Oltre a non essere univocamente riconducibili ad alcuno dei vizi denunciabili col ricorso per cassazione ex art. 360 c.p.c., i predetti motivi sono inammissibili perchè la ricorrente:

– ha inspiegabilmente dedotto, per giunta in modo generico, la violazione, da parte del giudice del merito, dell’art. 360-bis c.p.c., norma che riguarda esclusivamente il giudizio di legittimità e non l’appello innanzi alla C.T.R.;

– in violazione dell’art. 366 c.p.c., ha invocato un giudicato esterno senza fornire una chiara illustrazione dell’oggetto del giudizio conclusosi innanzi alla C.T.R. del Lazio e una spiegazione della sua pretesa incidenza nel presente giudizio; a ciò si aggiunge che l’esistenza del giudicato esterno non può essere dedotta nel giudizio di legittimità se il giudicato è intervenuto nelle more del giudizio d’appello senza tempestiva deduzione in quella sede (Cass., Sez. 6-5, Ordinanza n. 25401 del 17/12/2015, Rv. 638205-01; Cass., Sez. 5, Sentenza n. 21170 del 19/10/2016, Rv. 641470-01) e che, comunque, la sentenza di appello pronunciata in difformità da tale giudicato va impugnata col ricorso per revocazione e non con quello per cassazione (Cass., Sez. U, Sentenza n. 21493 del 20/10/2010, Rv. 614451-01; Cass., Sez. 5, Sentenza n. 22506 del 04/11/2015, Rv. 637074-01);

– ha prospettato censure alla sentenza della C.T.R. riproponendo i integralmente i motivi del prioprio appello incidentale (peraltro, basati su circostanze di fatto) senza considerare la natura di critica vincolata dell’impugnazione di legittimità.

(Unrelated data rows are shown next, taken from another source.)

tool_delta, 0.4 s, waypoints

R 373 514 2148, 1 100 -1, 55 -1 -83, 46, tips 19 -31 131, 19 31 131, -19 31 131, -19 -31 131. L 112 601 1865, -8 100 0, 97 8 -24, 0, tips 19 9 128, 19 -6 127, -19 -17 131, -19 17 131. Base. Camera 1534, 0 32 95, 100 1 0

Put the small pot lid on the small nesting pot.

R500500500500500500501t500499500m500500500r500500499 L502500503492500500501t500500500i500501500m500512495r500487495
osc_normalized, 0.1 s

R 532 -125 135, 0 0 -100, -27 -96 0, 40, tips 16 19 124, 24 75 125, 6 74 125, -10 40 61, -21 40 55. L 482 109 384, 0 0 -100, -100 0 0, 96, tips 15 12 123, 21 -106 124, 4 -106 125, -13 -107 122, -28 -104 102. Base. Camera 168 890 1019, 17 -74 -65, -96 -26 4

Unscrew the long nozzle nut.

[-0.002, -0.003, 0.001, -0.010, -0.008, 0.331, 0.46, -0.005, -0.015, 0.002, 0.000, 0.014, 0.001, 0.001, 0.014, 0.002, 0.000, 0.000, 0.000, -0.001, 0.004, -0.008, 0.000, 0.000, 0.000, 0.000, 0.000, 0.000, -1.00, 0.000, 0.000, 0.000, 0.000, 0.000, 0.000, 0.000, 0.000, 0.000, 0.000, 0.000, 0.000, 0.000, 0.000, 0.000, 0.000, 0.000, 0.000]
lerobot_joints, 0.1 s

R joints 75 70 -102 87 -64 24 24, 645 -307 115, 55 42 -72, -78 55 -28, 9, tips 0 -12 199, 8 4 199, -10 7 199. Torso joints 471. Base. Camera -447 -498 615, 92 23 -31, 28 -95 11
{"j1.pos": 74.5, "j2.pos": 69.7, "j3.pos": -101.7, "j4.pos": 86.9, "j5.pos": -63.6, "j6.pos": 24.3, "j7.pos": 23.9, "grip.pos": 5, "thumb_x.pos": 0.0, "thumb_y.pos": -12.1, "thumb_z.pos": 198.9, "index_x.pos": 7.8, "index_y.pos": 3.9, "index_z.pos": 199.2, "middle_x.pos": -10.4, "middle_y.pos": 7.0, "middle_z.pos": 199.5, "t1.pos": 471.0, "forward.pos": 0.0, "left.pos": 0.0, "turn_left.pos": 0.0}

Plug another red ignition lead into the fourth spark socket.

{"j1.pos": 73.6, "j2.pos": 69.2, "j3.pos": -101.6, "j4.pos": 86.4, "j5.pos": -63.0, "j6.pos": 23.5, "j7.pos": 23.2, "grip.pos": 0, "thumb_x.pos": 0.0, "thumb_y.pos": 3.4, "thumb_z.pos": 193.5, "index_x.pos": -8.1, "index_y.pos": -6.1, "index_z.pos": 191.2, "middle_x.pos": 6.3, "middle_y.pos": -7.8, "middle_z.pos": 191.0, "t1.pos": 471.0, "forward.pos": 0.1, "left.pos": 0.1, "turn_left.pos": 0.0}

4. In conclusione, il ricorso della A. e G.A. S.p.A. va respinto.

Non occorre provvedere sulle spese attesa la indefensio dell’Agenzia intimata.

5. Tuttavia, ai sensi del D.P.R. n. 115 del 2002, art. 13, comma 1-quater, si dà atto della sussistenza dei presupposti per il versamento, da parte della ricorrente, dell’ulteriore importo a titolo di contributo unificato pari a quello dovuto per il ricorso, a norma dello stesso art. 13, comma 1-bis.

PQM

La Corte:

rigetta il ricorso;

ai sensi del D.P.R. n. 115 del 2002, art. 13, comma 1 quater, dà atto della sussistenza dei presupposti per il versamento, da parte della ricorrente, dell’ulteriore importo a titolo di contributo unificato pari a quello dovuto per il ricorso, a norma dello stesso art. 13, comma 1-bis.

Così deciso in Roma, nella Camera di consiglio della Quinta Sezione Civile, il 28 gennaio 2021.